Kodell, R L; Chen, J J; Delongchamp, R R; Young, J F.
Affiliation
  • Kodell RL; Division of Biometry and Risk Assessment, National Center for Toxicological Research, US Food and Drug Administration, Jefferson, AR 72079, USA. rkodell@nctr.fda.gov
Regul Toxicol Pharmacol ; 45(3): 265-72, 2006 Aug.
Article in En | MEDLINE | ID: mdl-16769166
ABSTRACT
Probabilistic risk assessment is gaining acceptance as the most appropriate way to characterize and communicate uncertainties in estimates of human health risk and/or reference levels of exposure such as benchmark doses. Although probabilistic techniques are well established in the exposure-assessment component of the National Research Council's risk-assessment paradigm, they are less well developed in the dose-response-assessment component.
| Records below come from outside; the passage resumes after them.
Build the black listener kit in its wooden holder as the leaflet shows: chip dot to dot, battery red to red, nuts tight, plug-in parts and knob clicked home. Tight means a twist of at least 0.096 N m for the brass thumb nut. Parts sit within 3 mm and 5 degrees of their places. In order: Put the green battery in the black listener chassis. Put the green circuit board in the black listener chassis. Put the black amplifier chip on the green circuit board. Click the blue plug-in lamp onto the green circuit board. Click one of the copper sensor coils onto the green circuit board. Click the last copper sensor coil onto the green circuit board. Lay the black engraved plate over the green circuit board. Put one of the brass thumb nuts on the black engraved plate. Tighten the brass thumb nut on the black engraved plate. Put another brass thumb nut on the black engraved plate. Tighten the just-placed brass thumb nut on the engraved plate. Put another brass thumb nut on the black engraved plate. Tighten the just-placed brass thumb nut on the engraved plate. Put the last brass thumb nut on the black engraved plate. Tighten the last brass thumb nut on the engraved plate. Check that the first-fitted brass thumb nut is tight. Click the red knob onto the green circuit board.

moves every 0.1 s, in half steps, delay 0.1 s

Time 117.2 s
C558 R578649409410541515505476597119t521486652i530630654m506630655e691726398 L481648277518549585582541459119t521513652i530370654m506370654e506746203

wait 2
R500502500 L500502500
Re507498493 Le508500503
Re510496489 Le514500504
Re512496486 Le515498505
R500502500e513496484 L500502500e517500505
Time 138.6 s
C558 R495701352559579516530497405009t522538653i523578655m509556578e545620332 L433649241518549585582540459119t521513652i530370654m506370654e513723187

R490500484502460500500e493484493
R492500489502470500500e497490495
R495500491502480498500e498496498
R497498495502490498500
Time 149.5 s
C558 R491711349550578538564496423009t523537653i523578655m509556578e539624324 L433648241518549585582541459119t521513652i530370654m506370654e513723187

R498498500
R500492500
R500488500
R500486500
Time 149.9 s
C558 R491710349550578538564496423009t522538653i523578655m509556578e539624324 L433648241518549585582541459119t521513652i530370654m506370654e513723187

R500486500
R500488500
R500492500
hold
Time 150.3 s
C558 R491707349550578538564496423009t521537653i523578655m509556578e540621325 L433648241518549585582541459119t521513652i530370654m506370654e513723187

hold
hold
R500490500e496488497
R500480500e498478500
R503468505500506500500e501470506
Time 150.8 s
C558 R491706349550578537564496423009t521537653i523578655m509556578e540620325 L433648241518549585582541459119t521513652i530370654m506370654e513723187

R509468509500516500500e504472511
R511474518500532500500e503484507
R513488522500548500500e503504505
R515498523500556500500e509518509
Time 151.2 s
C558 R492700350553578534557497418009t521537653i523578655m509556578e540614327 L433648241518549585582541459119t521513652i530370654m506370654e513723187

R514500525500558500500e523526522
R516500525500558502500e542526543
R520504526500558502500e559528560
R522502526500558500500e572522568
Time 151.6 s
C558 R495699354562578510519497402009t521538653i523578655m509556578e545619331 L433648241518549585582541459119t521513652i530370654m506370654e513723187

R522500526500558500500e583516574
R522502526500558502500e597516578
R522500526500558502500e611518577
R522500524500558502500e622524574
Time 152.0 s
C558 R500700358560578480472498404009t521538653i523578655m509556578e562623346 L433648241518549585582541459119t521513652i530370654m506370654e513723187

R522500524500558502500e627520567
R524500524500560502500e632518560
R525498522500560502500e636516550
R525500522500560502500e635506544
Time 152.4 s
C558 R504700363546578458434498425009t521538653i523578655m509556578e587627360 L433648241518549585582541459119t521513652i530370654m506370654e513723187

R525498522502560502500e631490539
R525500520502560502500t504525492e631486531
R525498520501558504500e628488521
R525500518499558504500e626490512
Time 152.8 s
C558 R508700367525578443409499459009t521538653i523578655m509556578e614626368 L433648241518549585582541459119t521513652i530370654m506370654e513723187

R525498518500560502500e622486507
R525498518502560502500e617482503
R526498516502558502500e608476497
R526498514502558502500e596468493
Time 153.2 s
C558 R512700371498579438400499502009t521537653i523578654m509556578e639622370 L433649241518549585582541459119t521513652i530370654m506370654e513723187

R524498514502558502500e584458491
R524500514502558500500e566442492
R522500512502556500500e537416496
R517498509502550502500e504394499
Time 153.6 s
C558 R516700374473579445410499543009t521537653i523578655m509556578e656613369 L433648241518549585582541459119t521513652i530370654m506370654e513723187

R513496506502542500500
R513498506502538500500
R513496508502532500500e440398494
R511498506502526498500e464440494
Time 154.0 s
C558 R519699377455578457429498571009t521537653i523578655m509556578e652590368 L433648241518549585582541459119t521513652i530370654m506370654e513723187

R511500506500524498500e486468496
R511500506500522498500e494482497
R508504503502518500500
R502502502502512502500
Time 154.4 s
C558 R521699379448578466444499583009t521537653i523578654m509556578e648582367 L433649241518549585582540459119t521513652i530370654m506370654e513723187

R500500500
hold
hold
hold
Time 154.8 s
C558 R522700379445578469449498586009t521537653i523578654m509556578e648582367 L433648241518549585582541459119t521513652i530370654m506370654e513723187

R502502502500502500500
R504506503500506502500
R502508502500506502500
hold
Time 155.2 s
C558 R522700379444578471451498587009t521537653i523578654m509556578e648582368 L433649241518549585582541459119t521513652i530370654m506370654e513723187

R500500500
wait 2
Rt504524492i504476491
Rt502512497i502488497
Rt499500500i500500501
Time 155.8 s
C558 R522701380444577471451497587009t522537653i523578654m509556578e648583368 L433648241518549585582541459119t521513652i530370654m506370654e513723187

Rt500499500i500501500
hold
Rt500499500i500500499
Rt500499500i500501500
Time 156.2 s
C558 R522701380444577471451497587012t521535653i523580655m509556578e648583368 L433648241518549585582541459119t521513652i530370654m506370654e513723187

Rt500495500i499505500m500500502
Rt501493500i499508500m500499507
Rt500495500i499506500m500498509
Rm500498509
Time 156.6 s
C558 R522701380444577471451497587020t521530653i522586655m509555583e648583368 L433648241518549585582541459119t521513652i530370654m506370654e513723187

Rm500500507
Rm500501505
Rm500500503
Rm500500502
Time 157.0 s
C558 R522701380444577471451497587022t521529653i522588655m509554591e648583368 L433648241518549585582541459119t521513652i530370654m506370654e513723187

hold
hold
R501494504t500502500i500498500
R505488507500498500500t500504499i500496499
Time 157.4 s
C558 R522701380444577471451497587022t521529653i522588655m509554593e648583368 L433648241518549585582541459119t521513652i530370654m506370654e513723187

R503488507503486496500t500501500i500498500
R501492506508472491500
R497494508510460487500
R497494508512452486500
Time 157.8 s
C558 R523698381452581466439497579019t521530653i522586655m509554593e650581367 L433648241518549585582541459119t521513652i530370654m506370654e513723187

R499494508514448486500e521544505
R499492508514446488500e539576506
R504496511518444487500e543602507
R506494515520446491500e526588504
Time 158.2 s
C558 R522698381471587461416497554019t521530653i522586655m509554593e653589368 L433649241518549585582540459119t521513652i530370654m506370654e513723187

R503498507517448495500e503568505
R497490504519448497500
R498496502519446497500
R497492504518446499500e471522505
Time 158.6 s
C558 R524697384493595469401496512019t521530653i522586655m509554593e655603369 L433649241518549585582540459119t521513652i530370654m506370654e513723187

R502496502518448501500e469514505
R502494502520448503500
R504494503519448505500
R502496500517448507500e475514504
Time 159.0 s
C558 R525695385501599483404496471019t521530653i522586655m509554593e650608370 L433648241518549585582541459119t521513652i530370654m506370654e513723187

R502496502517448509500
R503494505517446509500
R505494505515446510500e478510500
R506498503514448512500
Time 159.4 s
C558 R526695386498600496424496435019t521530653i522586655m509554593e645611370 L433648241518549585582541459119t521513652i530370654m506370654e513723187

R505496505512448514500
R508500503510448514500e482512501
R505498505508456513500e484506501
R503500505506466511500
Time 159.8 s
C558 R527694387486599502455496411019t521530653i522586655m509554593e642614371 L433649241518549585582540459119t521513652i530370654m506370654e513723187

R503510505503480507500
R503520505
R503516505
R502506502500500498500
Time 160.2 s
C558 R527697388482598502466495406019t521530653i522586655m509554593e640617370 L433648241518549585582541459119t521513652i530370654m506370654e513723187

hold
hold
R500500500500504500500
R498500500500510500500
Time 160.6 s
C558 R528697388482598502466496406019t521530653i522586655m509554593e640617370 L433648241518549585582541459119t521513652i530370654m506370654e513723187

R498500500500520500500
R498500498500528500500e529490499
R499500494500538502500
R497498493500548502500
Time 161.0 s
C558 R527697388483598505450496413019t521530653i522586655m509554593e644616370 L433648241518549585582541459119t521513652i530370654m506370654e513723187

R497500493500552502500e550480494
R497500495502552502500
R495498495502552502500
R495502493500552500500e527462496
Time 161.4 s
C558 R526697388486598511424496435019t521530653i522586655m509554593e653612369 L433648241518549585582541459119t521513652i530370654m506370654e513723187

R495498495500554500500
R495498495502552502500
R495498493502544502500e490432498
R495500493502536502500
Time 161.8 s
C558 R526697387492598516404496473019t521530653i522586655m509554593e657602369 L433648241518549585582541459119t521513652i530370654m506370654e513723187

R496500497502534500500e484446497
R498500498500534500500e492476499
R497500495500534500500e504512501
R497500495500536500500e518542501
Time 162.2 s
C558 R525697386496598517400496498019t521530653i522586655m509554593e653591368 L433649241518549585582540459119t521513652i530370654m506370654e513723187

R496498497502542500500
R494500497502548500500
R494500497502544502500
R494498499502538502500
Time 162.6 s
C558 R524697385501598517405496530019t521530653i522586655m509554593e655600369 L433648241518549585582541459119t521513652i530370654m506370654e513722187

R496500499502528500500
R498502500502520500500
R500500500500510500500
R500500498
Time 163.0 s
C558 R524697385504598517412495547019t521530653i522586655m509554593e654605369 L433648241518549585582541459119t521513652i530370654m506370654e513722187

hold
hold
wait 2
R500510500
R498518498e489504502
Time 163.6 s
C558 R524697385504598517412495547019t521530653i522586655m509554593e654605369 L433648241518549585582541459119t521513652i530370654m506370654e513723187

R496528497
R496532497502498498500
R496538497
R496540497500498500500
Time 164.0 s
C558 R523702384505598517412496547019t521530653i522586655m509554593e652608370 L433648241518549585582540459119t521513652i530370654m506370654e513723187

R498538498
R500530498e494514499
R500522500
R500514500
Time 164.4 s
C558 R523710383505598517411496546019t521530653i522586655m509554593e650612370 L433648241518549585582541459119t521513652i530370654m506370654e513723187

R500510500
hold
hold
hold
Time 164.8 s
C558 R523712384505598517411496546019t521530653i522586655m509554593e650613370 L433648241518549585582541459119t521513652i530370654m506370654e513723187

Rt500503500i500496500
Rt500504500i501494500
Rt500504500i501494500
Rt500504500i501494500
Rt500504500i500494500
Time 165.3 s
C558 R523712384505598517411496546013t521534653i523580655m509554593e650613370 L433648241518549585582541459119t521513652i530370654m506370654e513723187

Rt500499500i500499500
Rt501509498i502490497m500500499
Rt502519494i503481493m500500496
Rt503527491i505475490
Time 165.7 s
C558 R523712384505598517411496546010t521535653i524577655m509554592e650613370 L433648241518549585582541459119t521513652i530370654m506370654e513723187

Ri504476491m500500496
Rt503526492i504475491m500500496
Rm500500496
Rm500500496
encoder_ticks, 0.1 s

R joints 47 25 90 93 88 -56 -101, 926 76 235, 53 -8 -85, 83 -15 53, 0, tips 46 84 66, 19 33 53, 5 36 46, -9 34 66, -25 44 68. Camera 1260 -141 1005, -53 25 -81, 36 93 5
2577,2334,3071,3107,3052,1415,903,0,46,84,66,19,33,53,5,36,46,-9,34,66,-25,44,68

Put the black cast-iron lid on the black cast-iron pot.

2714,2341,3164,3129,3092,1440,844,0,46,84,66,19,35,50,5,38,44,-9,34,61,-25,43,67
This paper proposes the use of hierarchical statistical models as tools for implementing probabilistic dose-response assessments, in that such models provide a natural connection between the pharmacokinetic (PK) and pharmacodynamic (PD) components of dose-response models. The results show that incorporating internal dose information into dose-response assessments via the coupling of PK and PD models in a hierarchical structure can reduce the uncertainty in the dose-response assessment of risk. However, information on the mean of the internal dose distribution is sufficient; having information on the variance of internal dose does not affect the uncertainty in the resulting estimates of excess risks or benchmark doses. In addition, the complexity of a PK model of internal dose does not affect how the variability in risk is measured via the ultimate endpoint.
Subject(s)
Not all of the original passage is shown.